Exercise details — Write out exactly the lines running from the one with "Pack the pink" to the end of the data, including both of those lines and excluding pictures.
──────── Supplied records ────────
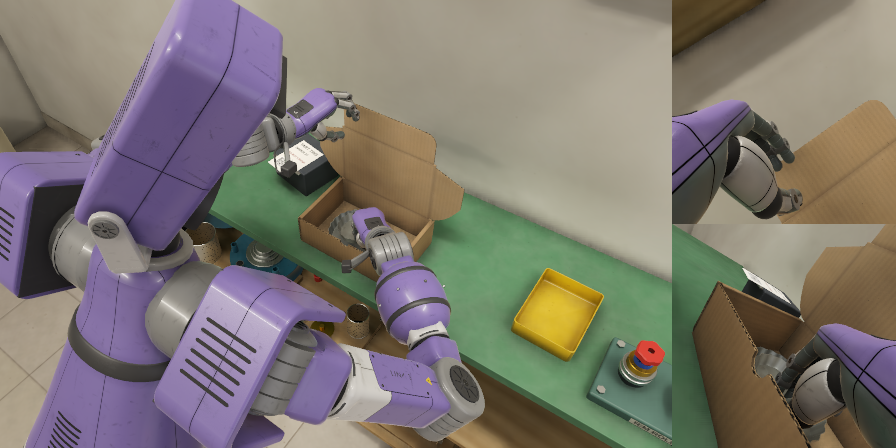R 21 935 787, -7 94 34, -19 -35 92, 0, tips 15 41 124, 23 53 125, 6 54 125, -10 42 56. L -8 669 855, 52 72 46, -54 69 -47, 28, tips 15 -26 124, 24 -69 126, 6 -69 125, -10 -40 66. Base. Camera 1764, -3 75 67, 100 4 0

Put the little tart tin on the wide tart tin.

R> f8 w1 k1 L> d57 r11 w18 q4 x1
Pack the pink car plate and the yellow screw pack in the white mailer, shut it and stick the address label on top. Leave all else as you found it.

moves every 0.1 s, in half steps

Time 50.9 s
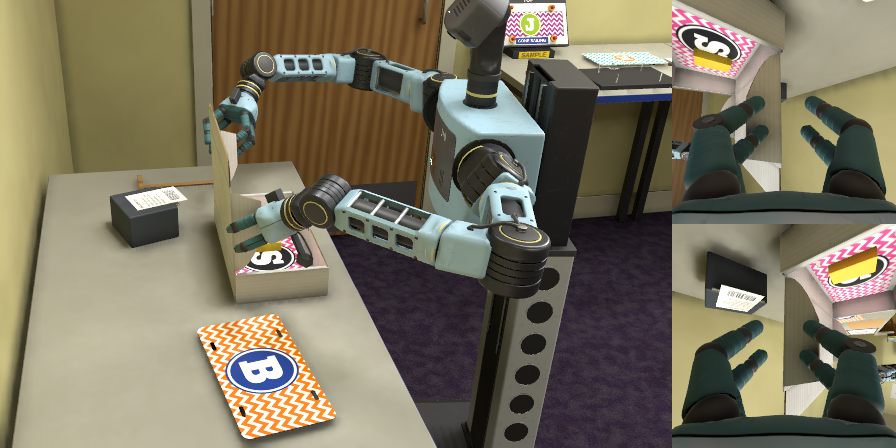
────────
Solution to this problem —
Pack the pink car plate and the yellow screw pack in the white mailer, shut it and stick the address label on top. Leave all else as you found it.

moves every 0.1 s, in half steps

Time 50.9 s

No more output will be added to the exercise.